Изменить размер шрифта - +

Первую допили вдвоем с Галиной – Люба спала на столе, уронив голову на руки. Галина достала еще бутылку, уже початую. Наливала и смеялась:

– Ну, посмотрим, какой из тебя герой!

Пить не хотелось. Хотя – нет. Было уже все равно. Все равно было и когда Галина, подняв его с табуретки, потащила в комнату.

Он плюхнулся на кровать с никелированной спинкой, перед глазами плыли и набухали гулкие и тяжелые черные круги.

Галина, стягивая с него рубашку и брюки, опять приговаривала:

– Ну, посмотрим, какой из тебя мужик!

Сопротивляться сил не было. Все, что он запомнил, – это ее тяжелое, несвежее дыхание, большую, мокрую от пота грудь, ловкие жесткие руки и огромный шрам поперек живота, фиолетовый, неровно выпуклый и шершавый.

Еще он помнил Любин крик – пронзительный и невыносимо громкий. И невообразимые, ужасные слова, каких Вася не слышал даже от мужиков на заводе. Тяжелая, площадная брань и страшные проклятия младшей сестры. И ответная брань старшей – не менее ужасная в своей посконности и простоте.

Потом началась драка, и гремели чем-то железным – это было совсем невыносимо, от всего происходящего тошнило и разламывалась голова.

Потом Люба тащила его по полу во двор, пинала ногами и требовала подняться.

Встать на ноги он не смог. Люба еще раз его пнула и ушла в дом. Дальше он ничего не помнил.

Проснулся от холода – голый, насквозь мокрый, измазанный в раскисшей глине. Качаясь, поднялся и зашел в дом за одеждой.

Пока собирал с пола брюки, носки и рубашку, сестры уснули на одной кровати, под одним одеялом, из-под которого торчали босые ноги – маленькая и узкая ступня Любы и большая, широкая, с облупившимся на ногтях красным лаком Галинина.

Галина, громко всхрапнув, шумно перевернулась на другой бок. Люба тихо пискнула и прижалась покрепче к сестре.

Все. Ему хватило. На всю жизнь. Вспоминать без содрогания «провожалки» в Одинцово было не то чтобы противно – омерзительно и тошнотворно.

Любу Вася больше не видел. Говорили, что она выскочила замуж за младшего лейтенанта и уехала в Среднюю Азию.

А Васина жизнь вошла в прежнюю колею. Женщин он теперь не просто сторонился – он их смертельно боялся.

А потом умерла мать. На похоронах отец шумно плакал и просил у нее прощения.

После смерти матери их жизнь почти не изменилась – так же молчали, только ездили на кладбище вместе. Но и там молчали.

А через полгода отец привел в дом женщину. С порога объявил – жену. Женщина эта была немолодой и какой-то сильно потрепанной. Потом Вася понял – пьющая, и сильно. Когда с похмелья – лучше не подходи. Да он, правда, и не подходил. Заряжалась она с «утреца» – как выпьет, так и подобреет. Суетиться начинает, веником махать, тряпкой. Щей наварит, блинов напечет – полчаса, и горка в полметра.

Зовет его:

– Васька, иди пожри хоть, пока горячие!

Он шел – голод не тетка. А к вечеру – она совсем «тепленькая». Ждет отца и на шею кидается. Тот смущается, руки ее скидывает. А она его – в спальню. А оттуда… Он затыкал уши – не помогало. Такие звуки, как из преисподней. Ее рык, отцовский рык. Не любовь – зверство.

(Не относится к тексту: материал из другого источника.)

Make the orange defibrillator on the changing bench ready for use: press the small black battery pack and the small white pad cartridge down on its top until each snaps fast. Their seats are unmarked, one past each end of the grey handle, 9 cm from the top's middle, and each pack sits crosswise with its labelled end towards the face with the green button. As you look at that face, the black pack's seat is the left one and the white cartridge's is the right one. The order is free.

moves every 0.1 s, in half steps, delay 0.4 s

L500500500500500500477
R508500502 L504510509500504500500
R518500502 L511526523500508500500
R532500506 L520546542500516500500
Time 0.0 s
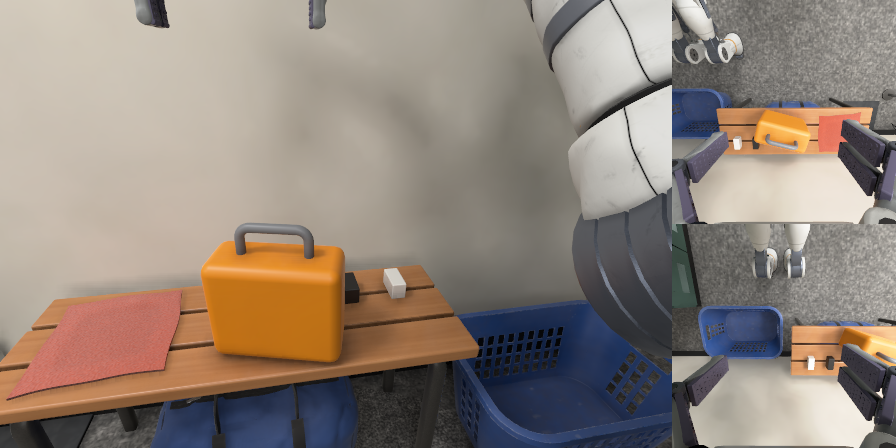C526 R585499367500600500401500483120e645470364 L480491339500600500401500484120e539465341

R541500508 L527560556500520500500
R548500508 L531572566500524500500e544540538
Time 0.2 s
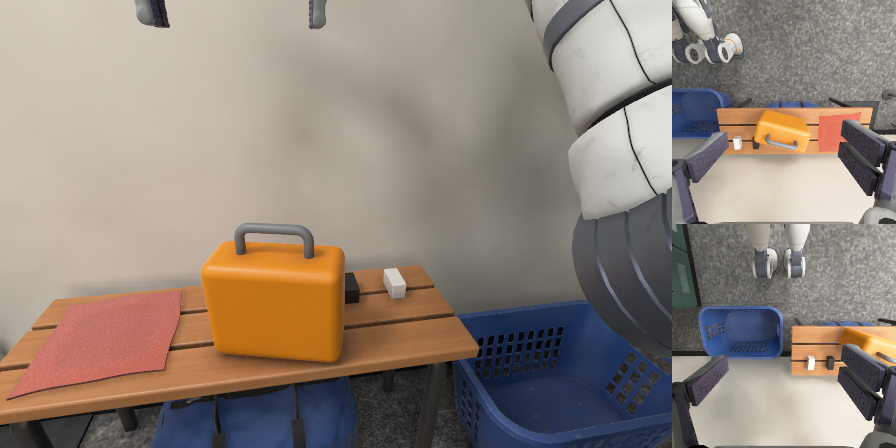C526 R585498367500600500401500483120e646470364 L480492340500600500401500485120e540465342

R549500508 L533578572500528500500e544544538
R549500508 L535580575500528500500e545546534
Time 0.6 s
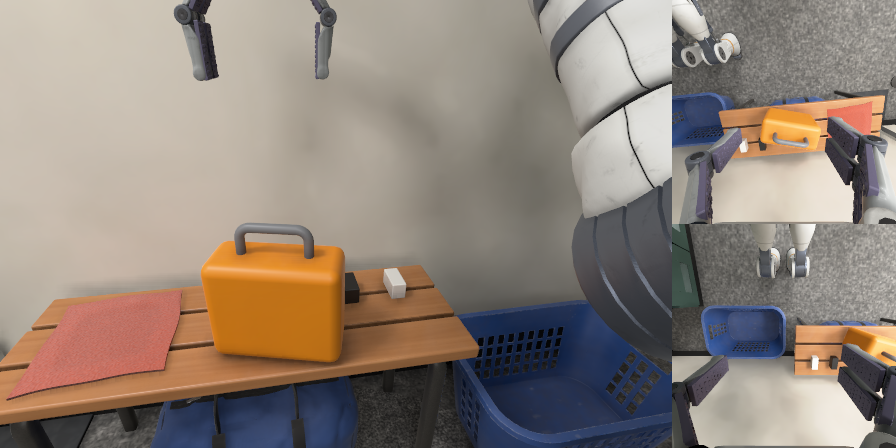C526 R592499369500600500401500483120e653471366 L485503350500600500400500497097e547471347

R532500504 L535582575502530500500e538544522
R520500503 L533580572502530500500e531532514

А однажды… Она возникла среди ночи в его комнате – пьяное и растрепанное чудовище. Сев на край кровати, дыхнула перегаром. Улыбка – дикая, безумная, глаза такие же.

– Иди сюда, иди! Погрею тебя, сынок. Побалую. – Она, скинув с себя халат, протянула к нему руки.

Вася в ужасе подскочил на кровати, закричал от испуга и омерзения. В комнату ворвался отец. Замер на пороге, а потом рванул – к ней, к этой… Схватил за волосья и ударил об стену.